OTUs and genera were sparsely distributed in all samples (Fig. S2). However, the predominant bacterial phyla present in the feces of all birds were Firmicutes (mean abundance ranged from 9.19% to 76.49%), Proteobacteria (11.14% to 51.48%), Actinobacteria (1.53% to 20.22%), and Bacteroidetes (0.02% to 13.78%) (Fig. 2A). Notably, the most abundant phylum in the flesh-eating birds was Proteobacteria, while Firmicutes was the most abundant in the others. At the genus level, the five most abundant genera were Lactobacillus, Clostridium, Enterococcus, Escherichia, and Turicibacter (Fig. 2B). Consistent with the α-diversity characteristic, the number of genera with mean relative abundance of >1% in the omnivore food group was higher than in the other groups.

FIG 2 — Microbial composition in the different dietary groups. (A and B) The bar plot shows taxa with average relative abundances higher than 1% at the phylum level (A) and the genus level (B). Remaining species are classified as other. (C) LEfSe analysis. Cladogram showing the differences in relative abundance of taxa at five levels between the 7 dietary groups. Plot showing the taxonomic levels represented by rings with phyla in the outermost ring and genera in the innermost ring. Circles with nonyellow color indicate that there is a significant difference in the relative abundance at the different taxon levels (Wilcoxon rank sum test, P < 0.01; LDA score > 4), and yellow circles indicate nonsignificant differences.

Differences in the abundance of the bacterial taxa were determined through a linear discriminant analysis effect size (LEfSe) analysis.
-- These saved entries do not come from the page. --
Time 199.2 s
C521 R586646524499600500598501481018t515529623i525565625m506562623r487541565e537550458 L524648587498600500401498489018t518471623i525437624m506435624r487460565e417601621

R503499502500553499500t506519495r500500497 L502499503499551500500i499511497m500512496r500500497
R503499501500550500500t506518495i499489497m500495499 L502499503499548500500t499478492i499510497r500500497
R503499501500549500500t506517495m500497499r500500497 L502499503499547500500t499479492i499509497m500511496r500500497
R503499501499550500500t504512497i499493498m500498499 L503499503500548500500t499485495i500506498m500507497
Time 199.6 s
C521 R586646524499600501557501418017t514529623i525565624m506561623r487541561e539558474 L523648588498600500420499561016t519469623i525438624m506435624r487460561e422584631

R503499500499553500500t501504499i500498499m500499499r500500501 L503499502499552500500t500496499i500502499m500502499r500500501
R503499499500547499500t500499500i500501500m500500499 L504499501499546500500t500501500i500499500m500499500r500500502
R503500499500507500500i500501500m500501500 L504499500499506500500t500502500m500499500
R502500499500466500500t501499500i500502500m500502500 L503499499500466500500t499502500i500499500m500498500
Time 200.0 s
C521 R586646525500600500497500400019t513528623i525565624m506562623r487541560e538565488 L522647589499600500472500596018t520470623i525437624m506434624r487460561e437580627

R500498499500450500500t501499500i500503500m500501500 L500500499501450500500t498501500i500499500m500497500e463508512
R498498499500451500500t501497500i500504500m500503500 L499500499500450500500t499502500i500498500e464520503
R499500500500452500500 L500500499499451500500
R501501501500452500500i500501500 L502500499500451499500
Differentially abundant taxa were considered when there was significant variation between any two groups. A total of 35 taxa, at different classification levels, were found to have significant differences (Wilcoxon rank sum test, P < 0.01) (Fig. 2C). At the genus level, Lactobacillus, Clostridium, Oceanisphaera, and Cetobacterium were the dominant genera and were significantly more abundant in the grain, foliage, flesh, and fish food groups, respectively (Wilcoxon rank sum test, P < 0.01). At the order level, a significant enrichment of Bacteroidales was detected in the corn-soy food group. No significantly enriched taxa were observed in the omnivore food group.
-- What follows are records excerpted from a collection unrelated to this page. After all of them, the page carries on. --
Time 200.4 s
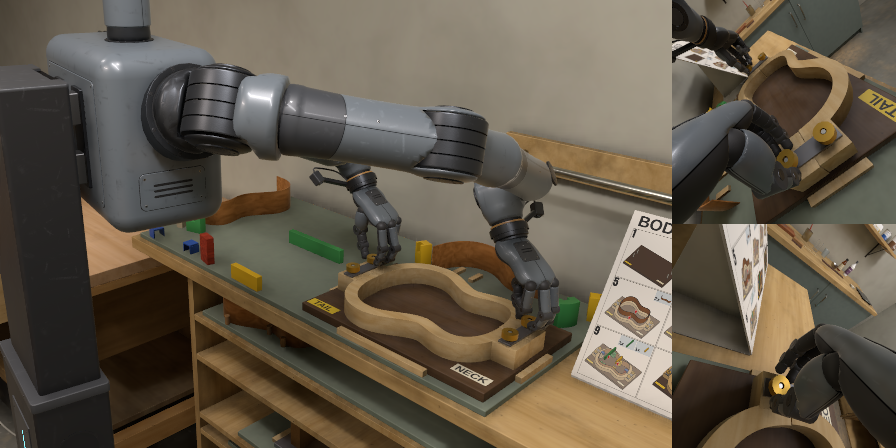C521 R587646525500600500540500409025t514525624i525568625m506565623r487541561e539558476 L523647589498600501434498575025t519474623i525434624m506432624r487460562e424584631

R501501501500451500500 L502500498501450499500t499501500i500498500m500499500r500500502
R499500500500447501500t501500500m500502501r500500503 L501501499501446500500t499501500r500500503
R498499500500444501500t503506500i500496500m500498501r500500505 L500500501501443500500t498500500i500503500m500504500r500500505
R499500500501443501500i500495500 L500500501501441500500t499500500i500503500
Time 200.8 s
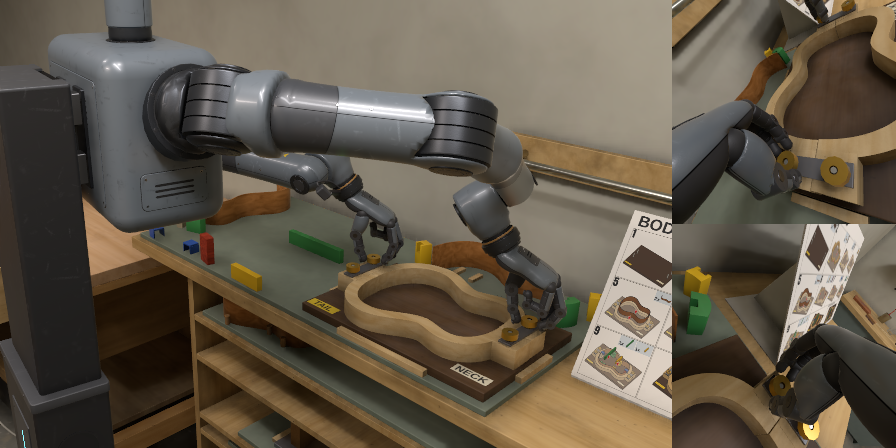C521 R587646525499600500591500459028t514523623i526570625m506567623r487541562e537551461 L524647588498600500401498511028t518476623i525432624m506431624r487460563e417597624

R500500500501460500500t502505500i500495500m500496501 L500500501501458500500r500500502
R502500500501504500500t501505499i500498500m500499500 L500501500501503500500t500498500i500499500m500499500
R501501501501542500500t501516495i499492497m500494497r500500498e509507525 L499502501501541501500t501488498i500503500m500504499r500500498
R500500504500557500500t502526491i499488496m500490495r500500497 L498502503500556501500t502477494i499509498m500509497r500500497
Microbial cooccurrence association patterns are influenced by diet.

We next examined how bacterial species cooccur among the birds in our study, which might be due to dietary differences or microbe-microbe interactions. A network containing 285 nodes and 2,689 edges was constructed (Fig. 3A and Table S3). Based on the layout structure, this integrated network could be divided into 6 subnetworks, each with differing taxonomic compositions at the class level (Fig. 3A and Table S4).

FIG 3 — Microbial community linkages and species coexistence in the gut microbiome of birds. (A) Colored cooccurrence network of microbial taxa. Each node represents one OTU, and each edge represents a strong (|ρ| > 0.6) and significant correlation (FDR P < 0.01) between the two nodes. The size of each node is proportional to the degree of the OTUs; the thickness of edges is proportional to the value of the Spearman correlation coefficient. Gray edge, positive correlation (ρ > 0.6); red edge, negative correlation (ρ < −0.6). (B) Box plot of the completeness and richness of each submicrobial group (SC) in the different dietary groups. Cooccurrence percentage represents the completeness, and total abundance represents the richness.

TABLE S3

List of a set of topological metrics of the cooccurrence network. Download Table S3, DOCX file, 0.01 MB^{(14.7KB, docx)}.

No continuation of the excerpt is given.